Notifications You must be signed in to change notification settings

sanjaykrishnagouda/Anomaly-Detection

Repository files navigation

Credit Card Fraud Detection

Anonymized credit card transactions labeled as fraudulent or genuine


Using Logistic Regression and SVM (with RBF kernel) on a highly skewed data set.

Download the data set from here:
https://www.kaggle.com/dalpozz/creditcardfraud

Ideas:
______

-->Dropped the time column from the original dataset and also normalized the amount column. (Done)

-->Can further analyse each column (feature) to see if we can discard other features. 
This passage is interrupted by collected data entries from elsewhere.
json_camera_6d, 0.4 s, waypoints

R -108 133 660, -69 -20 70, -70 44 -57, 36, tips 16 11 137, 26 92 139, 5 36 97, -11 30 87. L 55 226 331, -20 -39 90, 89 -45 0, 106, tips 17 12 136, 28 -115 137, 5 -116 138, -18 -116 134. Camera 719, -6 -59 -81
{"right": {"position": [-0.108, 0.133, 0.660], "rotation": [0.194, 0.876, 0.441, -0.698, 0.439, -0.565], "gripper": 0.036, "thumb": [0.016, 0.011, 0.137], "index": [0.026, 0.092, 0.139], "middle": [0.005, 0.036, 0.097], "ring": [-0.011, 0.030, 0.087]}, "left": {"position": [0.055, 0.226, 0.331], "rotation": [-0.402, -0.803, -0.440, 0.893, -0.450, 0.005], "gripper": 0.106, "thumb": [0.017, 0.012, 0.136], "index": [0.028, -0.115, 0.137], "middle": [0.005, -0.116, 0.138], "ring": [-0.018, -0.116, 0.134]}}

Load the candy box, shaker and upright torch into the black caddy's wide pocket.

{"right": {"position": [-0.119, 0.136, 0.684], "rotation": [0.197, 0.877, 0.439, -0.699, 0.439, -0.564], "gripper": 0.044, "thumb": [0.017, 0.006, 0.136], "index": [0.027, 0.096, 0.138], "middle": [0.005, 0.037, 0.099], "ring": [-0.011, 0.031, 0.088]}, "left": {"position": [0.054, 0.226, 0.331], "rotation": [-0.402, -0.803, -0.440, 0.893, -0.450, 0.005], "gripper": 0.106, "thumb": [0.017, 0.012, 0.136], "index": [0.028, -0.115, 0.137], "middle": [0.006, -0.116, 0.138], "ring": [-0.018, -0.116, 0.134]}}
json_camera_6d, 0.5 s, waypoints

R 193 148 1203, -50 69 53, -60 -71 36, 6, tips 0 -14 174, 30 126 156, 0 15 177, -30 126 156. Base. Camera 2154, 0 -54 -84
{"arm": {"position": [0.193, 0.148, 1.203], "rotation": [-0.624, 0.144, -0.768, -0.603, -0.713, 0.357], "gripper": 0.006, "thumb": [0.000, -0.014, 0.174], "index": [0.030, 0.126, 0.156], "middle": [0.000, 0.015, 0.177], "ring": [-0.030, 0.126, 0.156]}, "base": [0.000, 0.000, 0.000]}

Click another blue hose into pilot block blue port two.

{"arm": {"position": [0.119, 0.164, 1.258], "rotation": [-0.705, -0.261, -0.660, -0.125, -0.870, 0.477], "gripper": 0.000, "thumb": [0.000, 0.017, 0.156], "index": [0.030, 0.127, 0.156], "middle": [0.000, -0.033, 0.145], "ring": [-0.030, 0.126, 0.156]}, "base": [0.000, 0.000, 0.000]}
-->Can do PCA to project complete data in a meaningful way. Work in progress

-->Use Neural Networks (with more than 1 hidden layers) for classification.

-->Show a comparitive analysis of using different parameters and types of kernels in SVM function calls. 
	This may not yield much different results.


Dependencies:
_____________

python 3.5
scikit-learn
pandas
numpy (optional)
tensorflow (comment out, works fine without. Idea is to use tensorflow in future.)
matplotlib

How to run:

call python cc.py (or python 3, however your env for python 3 is configured) 
You can call logistic regression/ SVM seperately using cc_2.py by commenting out appropirate lines.
Use function printing_Kfold_cross for Log Reg and 
diff_kernels() for SVM with different kernels (all kernels will run)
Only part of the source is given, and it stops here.